Anhänger der "Neuen Germanischen Medizin"

Die Staatsanwaltschaft hatte dem Paar vorgeworfen, es habe sein Kind vom Insulin entwöhnen wollen und ihm stattdessen Rohkost gegeben. Laut Anklage sollen die Eltern, die zur Tatzeit in Uelzen lebten, die Hormongabe bewusst reduziert haben, weil sie an die Heilsvorstellungen der "Neuen Germanischen Medizin" glaubten. Dahinter steht der mehrfach verurteilte ehemalige Arzt Ryke Geerd Hamer, mit dem die Mutter Kontakt hatte.

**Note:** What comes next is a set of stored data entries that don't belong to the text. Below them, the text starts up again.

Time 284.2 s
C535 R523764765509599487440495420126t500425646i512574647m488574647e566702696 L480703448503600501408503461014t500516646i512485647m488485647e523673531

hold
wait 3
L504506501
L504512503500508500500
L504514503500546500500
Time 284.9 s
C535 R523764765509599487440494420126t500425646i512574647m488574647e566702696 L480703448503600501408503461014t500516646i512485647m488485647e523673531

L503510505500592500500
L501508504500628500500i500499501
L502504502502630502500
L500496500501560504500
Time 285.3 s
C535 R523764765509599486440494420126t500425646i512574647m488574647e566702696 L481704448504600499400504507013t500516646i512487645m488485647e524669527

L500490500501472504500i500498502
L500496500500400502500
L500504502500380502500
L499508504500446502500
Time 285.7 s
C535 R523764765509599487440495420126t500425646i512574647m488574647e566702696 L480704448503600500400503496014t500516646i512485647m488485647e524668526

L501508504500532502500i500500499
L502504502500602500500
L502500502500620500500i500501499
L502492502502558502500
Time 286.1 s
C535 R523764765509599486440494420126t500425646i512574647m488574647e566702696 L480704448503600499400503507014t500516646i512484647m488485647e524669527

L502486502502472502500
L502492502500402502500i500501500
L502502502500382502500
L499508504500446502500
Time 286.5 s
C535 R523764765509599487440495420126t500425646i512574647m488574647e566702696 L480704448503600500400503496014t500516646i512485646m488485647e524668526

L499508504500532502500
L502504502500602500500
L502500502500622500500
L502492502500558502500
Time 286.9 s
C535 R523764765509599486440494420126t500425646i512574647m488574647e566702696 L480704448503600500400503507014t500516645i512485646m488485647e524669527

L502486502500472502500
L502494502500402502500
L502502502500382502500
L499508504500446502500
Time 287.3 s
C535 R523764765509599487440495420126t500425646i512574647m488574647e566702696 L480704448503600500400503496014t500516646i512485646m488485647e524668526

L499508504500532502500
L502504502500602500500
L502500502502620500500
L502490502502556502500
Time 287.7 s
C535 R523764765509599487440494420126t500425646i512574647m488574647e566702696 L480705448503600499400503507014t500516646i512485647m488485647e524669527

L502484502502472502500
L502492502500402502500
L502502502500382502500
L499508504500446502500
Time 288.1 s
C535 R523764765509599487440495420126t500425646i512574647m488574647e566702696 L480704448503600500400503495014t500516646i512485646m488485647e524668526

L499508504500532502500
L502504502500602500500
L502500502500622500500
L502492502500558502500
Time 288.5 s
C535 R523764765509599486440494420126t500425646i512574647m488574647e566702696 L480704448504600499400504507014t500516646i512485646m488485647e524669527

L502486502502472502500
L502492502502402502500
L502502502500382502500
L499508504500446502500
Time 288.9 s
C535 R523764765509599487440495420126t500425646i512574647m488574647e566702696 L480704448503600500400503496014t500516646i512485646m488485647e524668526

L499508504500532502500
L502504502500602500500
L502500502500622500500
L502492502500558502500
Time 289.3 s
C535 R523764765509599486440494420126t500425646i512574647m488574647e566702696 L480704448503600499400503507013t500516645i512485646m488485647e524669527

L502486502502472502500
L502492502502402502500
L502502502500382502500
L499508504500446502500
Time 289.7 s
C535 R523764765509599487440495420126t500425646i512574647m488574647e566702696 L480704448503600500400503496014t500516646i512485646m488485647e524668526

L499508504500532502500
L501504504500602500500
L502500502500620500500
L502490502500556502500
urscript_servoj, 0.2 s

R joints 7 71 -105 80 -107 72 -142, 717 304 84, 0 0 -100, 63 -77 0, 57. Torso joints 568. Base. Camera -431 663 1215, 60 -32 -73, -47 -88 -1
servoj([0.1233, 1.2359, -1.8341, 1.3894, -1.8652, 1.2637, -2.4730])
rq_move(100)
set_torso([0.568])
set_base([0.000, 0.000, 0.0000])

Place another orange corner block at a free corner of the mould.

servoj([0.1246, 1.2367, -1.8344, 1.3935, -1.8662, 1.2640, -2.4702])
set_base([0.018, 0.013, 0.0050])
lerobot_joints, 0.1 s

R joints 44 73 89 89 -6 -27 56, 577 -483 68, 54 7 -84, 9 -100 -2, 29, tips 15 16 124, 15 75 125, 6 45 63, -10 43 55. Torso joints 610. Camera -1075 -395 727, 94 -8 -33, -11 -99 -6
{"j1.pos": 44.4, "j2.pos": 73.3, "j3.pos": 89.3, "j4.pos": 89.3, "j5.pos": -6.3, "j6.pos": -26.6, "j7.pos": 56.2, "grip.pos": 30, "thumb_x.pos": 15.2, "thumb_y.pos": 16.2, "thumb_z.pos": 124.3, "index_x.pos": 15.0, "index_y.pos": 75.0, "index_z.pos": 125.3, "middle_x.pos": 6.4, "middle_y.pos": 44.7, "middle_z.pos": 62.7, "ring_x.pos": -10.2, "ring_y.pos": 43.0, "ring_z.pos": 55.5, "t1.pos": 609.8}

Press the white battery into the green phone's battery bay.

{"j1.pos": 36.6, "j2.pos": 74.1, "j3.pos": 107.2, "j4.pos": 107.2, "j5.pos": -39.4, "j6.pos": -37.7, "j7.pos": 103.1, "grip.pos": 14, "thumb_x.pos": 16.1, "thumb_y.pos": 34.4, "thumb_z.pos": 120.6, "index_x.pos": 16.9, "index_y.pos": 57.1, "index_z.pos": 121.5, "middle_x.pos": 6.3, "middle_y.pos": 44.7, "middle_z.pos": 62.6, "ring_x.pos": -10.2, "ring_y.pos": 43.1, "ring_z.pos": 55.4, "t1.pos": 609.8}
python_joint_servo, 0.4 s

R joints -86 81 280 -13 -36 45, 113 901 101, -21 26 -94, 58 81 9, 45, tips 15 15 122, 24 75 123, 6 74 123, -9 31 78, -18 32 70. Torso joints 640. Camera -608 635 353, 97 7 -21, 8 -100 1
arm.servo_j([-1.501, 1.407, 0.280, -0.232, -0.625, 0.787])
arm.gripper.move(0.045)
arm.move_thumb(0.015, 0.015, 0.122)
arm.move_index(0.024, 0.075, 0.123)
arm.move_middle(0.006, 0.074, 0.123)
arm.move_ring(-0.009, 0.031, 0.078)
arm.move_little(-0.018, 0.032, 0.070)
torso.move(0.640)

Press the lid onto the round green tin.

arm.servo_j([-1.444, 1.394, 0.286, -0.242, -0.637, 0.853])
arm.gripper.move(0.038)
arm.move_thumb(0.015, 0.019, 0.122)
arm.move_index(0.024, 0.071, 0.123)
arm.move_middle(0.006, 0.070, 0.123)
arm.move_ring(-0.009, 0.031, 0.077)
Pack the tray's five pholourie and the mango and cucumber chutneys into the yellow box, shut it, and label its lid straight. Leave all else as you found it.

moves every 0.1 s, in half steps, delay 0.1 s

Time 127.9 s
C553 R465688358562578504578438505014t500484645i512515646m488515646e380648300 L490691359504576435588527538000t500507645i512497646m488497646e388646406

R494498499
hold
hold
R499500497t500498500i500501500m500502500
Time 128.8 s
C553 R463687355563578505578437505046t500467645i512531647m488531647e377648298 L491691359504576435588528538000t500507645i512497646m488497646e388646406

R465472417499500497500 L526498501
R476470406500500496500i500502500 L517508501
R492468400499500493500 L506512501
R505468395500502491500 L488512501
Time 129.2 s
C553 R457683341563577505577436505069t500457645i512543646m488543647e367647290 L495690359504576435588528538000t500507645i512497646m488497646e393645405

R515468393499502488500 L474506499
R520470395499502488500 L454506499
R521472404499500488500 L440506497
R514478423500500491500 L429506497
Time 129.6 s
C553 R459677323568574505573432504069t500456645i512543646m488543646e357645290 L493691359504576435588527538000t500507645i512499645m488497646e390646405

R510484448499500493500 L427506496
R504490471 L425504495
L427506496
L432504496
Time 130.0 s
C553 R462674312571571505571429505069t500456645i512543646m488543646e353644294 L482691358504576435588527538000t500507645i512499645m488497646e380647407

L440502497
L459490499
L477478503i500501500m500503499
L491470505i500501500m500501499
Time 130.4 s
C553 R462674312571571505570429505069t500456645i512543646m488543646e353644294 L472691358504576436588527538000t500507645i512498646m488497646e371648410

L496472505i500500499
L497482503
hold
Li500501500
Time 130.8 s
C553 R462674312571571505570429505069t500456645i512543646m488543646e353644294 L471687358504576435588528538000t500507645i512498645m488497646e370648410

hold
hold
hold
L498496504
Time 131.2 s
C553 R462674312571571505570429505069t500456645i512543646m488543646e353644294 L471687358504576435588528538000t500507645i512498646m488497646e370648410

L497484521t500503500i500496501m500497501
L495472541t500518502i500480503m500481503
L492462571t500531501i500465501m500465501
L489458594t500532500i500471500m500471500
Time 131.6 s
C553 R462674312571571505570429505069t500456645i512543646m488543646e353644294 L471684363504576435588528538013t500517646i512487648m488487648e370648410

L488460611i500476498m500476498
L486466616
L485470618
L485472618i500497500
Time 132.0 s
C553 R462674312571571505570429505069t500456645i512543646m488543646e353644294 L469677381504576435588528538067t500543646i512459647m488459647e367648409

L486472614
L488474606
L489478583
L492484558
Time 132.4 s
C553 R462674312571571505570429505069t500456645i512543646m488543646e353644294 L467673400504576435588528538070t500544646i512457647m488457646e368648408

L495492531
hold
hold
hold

"Dass man von Herrn Hamer nicht viel halten kann, steht außer Frage", sagte der Vorsitzende Richter Wolfgang Rosenbusch. Es gebe aber keine Beweise dafür, dass die Eltern ihr Kind tatsächlich vom Insulin entwöhnen wollten. Der Richter betonte, solange es um das eigene Leben gehe, sei es in Ordnung, alternative Heilmethoden auszuprobieren. "Sie können sich bei einem Kind aber nicht beliebig irrationalen Vorstellungen hingeben", betonte er. "Sie hatten eine Pflicht zum Handeln."

Eltern wuchsen im rechtsextremen Milieu auf

Das Paar habe es versäumt, die Therapie seiner Tochter vernünftig medizinisch begleiten zu lassen. "Aber dass sie liebende Eltern sind, die sich Sorgen gemacht haben, das stellt niemand in Frage", sagte der Richter.

Die Eltern waren im Neonazi-Milieu aufgewachsen, ihre fünf Kinder tragen altdeutsche Namen. Die Mutter wuchs in der vom mittlerweile verstorbenen rechtsextremen Anwalt Jürgen Rieger geleiteten "Artgemeinschaft" auf, der Vater war Mitglied in der 1994 verbotenen "Wiking-Jugend" wie beide vor Gericht aussagten.